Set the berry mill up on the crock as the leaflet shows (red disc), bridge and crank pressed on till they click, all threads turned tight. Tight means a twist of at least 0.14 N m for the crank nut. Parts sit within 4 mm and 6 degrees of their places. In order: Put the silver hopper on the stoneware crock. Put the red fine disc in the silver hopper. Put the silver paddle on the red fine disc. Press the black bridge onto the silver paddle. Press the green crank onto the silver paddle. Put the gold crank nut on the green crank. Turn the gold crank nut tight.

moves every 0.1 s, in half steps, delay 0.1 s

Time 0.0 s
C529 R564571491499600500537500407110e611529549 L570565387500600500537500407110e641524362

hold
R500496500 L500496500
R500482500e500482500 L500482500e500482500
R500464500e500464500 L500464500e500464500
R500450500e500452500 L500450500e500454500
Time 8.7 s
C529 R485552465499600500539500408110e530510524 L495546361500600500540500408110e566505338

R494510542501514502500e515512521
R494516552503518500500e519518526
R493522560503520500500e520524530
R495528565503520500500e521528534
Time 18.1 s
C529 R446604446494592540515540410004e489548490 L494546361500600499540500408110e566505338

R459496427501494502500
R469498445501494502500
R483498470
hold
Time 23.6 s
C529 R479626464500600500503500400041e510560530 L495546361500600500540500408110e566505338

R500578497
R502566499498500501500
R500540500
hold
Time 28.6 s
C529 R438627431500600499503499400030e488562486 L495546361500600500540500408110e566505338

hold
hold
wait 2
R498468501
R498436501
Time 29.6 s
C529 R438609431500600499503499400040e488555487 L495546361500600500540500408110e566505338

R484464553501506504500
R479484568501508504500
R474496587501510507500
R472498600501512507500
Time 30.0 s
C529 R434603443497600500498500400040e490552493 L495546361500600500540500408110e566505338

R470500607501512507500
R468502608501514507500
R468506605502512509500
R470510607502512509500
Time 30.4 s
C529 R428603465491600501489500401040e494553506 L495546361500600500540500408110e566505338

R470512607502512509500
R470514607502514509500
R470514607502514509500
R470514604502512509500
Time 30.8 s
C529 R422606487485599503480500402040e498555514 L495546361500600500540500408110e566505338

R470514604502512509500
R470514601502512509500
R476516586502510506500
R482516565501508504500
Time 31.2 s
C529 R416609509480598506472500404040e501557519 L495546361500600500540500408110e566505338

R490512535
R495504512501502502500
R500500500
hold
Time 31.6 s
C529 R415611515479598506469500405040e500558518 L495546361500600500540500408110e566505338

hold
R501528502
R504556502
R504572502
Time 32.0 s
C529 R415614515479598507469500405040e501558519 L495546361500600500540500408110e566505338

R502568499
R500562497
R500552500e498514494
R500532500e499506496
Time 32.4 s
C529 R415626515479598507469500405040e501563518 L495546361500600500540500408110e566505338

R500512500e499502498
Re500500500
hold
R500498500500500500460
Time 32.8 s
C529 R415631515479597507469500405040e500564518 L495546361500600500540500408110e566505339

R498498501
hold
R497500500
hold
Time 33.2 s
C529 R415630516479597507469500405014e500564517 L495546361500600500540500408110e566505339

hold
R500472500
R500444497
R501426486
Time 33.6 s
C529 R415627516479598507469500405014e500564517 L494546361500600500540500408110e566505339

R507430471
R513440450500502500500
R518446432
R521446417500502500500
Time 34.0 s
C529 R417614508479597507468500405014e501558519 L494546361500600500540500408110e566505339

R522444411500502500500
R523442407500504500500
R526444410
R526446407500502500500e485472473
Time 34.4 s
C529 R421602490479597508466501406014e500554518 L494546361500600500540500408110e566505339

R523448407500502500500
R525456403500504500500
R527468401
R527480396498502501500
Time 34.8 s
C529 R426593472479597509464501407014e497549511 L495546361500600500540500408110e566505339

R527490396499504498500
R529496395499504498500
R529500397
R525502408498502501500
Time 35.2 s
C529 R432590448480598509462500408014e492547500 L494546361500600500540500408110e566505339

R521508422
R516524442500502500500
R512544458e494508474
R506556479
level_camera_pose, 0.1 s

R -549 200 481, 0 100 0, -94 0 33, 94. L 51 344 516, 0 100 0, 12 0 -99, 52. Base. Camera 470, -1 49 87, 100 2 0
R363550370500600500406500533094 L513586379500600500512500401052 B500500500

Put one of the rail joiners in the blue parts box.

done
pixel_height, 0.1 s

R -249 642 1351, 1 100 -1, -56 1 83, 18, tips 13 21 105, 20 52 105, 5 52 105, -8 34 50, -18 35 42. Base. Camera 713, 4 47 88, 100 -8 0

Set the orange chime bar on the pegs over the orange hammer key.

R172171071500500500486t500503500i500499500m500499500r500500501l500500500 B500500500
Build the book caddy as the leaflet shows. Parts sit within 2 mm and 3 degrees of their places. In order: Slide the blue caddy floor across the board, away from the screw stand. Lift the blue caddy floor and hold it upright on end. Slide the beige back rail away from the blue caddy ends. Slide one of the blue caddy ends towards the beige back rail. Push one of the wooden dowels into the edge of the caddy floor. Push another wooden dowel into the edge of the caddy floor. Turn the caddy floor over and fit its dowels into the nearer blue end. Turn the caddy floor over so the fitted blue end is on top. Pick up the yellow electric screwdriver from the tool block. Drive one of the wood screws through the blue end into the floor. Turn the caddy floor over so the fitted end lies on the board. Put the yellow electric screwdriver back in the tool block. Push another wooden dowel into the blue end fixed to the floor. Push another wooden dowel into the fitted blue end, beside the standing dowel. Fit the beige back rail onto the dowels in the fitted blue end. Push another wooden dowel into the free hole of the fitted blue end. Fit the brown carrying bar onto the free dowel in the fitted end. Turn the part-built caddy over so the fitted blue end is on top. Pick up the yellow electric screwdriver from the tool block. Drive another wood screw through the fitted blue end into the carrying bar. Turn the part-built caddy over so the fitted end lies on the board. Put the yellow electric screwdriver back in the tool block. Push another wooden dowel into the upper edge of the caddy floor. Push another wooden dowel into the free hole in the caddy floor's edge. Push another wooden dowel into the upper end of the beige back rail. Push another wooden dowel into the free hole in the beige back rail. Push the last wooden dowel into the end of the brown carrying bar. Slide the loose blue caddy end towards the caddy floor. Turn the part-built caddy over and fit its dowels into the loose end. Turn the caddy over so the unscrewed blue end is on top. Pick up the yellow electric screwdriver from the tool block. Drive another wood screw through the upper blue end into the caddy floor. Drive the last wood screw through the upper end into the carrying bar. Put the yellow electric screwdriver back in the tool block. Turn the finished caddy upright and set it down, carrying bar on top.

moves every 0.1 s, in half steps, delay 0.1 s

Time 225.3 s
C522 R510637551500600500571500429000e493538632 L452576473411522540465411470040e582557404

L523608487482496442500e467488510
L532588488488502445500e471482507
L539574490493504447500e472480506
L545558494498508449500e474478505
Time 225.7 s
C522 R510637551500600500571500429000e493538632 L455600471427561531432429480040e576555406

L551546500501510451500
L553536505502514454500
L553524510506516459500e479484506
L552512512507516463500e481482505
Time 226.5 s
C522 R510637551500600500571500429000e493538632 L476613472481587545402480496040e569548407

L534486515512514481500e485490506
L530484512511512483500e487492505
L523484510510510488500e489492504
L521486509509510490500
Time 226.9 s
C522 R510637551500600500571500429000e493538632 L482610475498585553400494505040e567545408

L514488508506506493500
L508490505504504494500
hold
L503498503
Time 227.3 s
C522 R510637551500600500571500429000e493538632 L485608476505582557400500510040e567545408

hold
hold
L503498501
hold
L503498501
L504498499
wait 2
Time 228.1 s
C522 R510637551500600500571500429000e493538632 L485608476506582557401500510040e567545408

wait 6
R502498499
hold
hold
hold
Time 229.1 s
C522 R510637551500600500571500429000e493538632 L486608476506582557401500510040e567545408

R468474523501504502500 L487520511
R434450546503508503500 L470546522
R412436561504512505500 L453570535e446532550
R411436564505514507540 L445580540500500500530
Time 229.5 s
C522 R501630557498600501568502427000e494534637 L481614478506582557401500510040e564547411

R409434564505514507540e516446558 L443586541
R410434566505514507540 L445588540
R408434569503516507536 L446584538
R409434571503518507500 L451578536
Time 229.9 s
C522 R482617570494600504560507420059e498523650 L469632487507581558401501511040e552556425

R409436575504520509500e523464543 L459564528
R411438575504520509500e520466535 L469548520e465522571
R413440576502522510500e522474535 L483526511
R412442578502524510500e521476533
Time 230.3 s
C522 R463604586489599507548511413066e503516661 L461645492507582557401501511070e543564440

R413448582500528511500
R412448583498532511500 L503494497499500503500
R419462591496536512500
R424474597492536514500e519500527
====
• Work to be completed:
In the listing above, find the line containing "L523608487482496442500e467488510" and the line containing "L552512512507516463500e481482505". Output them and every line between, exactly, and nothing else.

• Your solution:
L523608487482496442500e467488510
L532588488488502445500e471482507
L539574490493504447500e472480506
L545558494498508449500e474478505
Time 225.7 s
C522 R510637551500600500571500429000e493538632 L455600471427561531432429480040e576555406

L551546500501510451500
L553536505502514454500
L553524510506516459500e479484506
L552512512507516463500e481482505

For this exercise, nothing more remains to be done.